Yoak: Pick a ball! Any Ball!

This is a quickie that came out of my computer programming work adapted as a puzzle.

I propose to stand in front of you with a bag of balls.  I will hand you the balls one at a time.  You have no idea how many balls my bag contains.  I will also provide you with a magic device such that when its button is pushed, it provides you with a random number between 0 and 1.  You may use this as often as you like.

You must hold on to exactly one ball at a time.  When I hand you a ball, you must either throw it away immediately or else retain it and throw away the ball that you were previously holding.  After you have either retained or thrown away the last ball, your goal is for there to be an exactly equal chance that you are currently holding each of the balls that I have handed you.

It may help to provide a similar problem to demonstrate how you might use the magical device to accomplish something similar.  Suppose that I told you in advance that there were ten balls.  You could then use the device to generate your random number and multiply that number by 10.  This would give you a random number between 0 and 10 uniformly distributed over that range.  You could then designate all numbers up to 1 as pointing to the first ball, numbers greater than 1 up to 2 as the second ball, etc.  Your strategy would then be to throw away balls until handed the ball corresponding to your number and retaining that one from then on.  With this strategy, you would retain each of the balls with an exactly 10% chance.

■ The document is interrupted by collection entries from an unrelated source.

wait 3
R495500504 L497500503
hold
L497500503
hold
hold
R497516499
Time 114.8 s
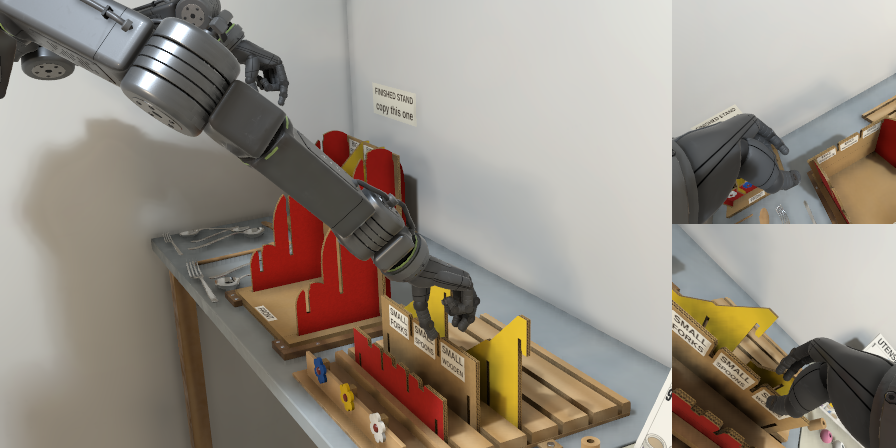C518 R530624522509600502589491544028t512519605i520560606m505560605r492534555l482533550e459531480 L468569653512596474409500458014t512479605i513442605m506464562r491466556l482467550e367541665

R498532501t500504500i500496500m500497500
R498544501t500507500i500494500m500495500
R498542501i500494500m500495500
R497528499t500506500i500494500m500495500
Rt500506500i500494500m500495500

This method can’t be directly adapted to the puzzle because you wouldn’t know what multiple to use before the first draw because you don’t know how many balls will be present, so you’ll need another strategy.

 

3 Comments »

  1. Andy said,

    May 6, 2009 at 7:36 am

    [spoiler]
    You keep the first ball. After that, for the second ball, you keep it with 1/2 probability, for the third ball you keep it with 1/3 probability, and so on. This is easy to due using the [0, 1] random number generator. For example to get 1/3 probability multiply it by 3 and check whether it is less than 1.

    Now to show that this works. Let’s say there were N balls (of course you  don’t know this in advance). Then the chance you keep the last ball is obviously 1/N. The chance you keep the (N-1)-st ball is 1/(N-1) times (N-1)/N, which is also 1/N. So now you can use an easy induction argument to show that the same is true for every ball.
    [/spoiler]

  2. Andy said,

    May 6, 2009 at 7:39 am

    Also, I wanted to point out that if there is some cost to generating the random number, there are more clever/complicated solutions which require fewer random numbers.

  3. jyoak said,

    May 6, 2009 at 1:46 pm

    Thanks for that, Andy.  It’s exactly what I had in mind.  This came up practically where we had to grab a random item out of a stream of unknown length with uniform distribution.  Though the streams weren’t ridiculously large, this was happening many times in parallel and the process was memory constrained rather than CPU constrained so generating a random number per element was preferable to storing each instance of a stream.